Thursday, 7 May 2009

Petal rain

Through the backstreets up from the London train, taxis stream away, pour out into the main street, split and run wayward like water finding the best way. Slammed in, captive in the cavalcade, the foot goes down in a cab that has waited half the afternoon. Now it has you, it's stopping for no-one. 

I watch from the broad curve of the kerb, waiting to cross. It's almost festive as the cabs drag clouds of blossom confetti behind them. I watch their red dots progress across an imaginary map.

After they've gone. I hear the sound of petal rain. 




Monday, 4 May 2009

After rosemary


Here's where my Disintegration Project bundle spent part of this Winter and Spring, tied to the rosemary bush on my allotment. I thought it would come home smelling fragrant. It just smells a bit damp.

We have been having a very spectacular Spring, hotter than usual, lots of blue skies and far fewer downpours than we would normally expect at this time of the year. So, despite being happy at seeing wonderful blossom streams running down the pavements and rains of seeds flowing down from the trees, I was expecting my package to be dried to a crisp more than anything.

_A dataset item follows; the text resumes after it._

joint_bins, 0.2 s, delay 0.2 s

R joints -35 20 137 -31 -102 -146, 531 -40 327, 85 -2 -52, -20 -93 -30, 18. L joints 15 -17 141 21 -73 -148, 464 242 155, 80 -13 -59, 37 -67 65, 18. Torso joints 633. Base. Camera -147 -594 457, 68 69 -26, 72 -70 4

So, here are some scans showing what I found. The first is the lovely blue rag paper I used as a wrapper which has held onto some of that blue behind where the ties and wires sat. Bleached to almost white on the outside, I love the tightrope walker stick person who has emerged. New character in a story, I suspect, or possibly their ghost or reflection....

A beautiful spider was unhappy to be disturbed from a little hiding place beside some ground up pastels and the bark type fabric I had packed. He ran off with some party makeup down one side of his body. Much as I don't mind a spider in the house, I figured he might not like his sudden forced move to the city, so I put him outside and I hope he might like a front garden full of bluebells better than my flat.

Most of my materials looked pretty much as they did when I wrapped them up. Air dried. I guess I might bury things another time, except having had a bit of a dig on my plot the other day, the soil is as dry as the breeze at the moment and we've had the watering cans out already.

The next shots show the most dramatic changes. Although that red tissue paper must never have got the proper soaking I was hoping for, I like how the luggage tag has blurred. The tea bag is a little world of beauty that will probably 
inspire some poetic words soon. I just love the pink there against the greenish tint from the copper. In case you can't make out the words, they say - words disintegrate but the memory of them remains.

The final scan shows bits of colour bleed. The metal beach finds and the teabags were the most helpful items. I like the speckles. They remind me of old mildewed photos and books in musty attics, the patterns you see on old mirrors.

When I am out-of-sorts, it's usually because I have spent too long indoors, so this is one of my little reminders to do the right thing, and it's great that the colours bled in. I didn't want this paper coming back pristine.

Without the bundle, the rosemary bush is now looking out towards the company of some cane wigwams that wait for the slender fingers of sweet peas to grab hold and start their eager climb towards the height of  Summer. They are reaching out already.


This has been such a great project to take part in. It has generated such a buzz from those taking part as well as those who are not. That's quite something in itself.

You can check out what's going on with the other bundles by visiting Seth's blog The Altered Page here, and later in the year there will be more pieces emerging from what folks have found inside the bundles. 

Cheers to Seth for his boundless energy and enthusiasm for bringing this project together.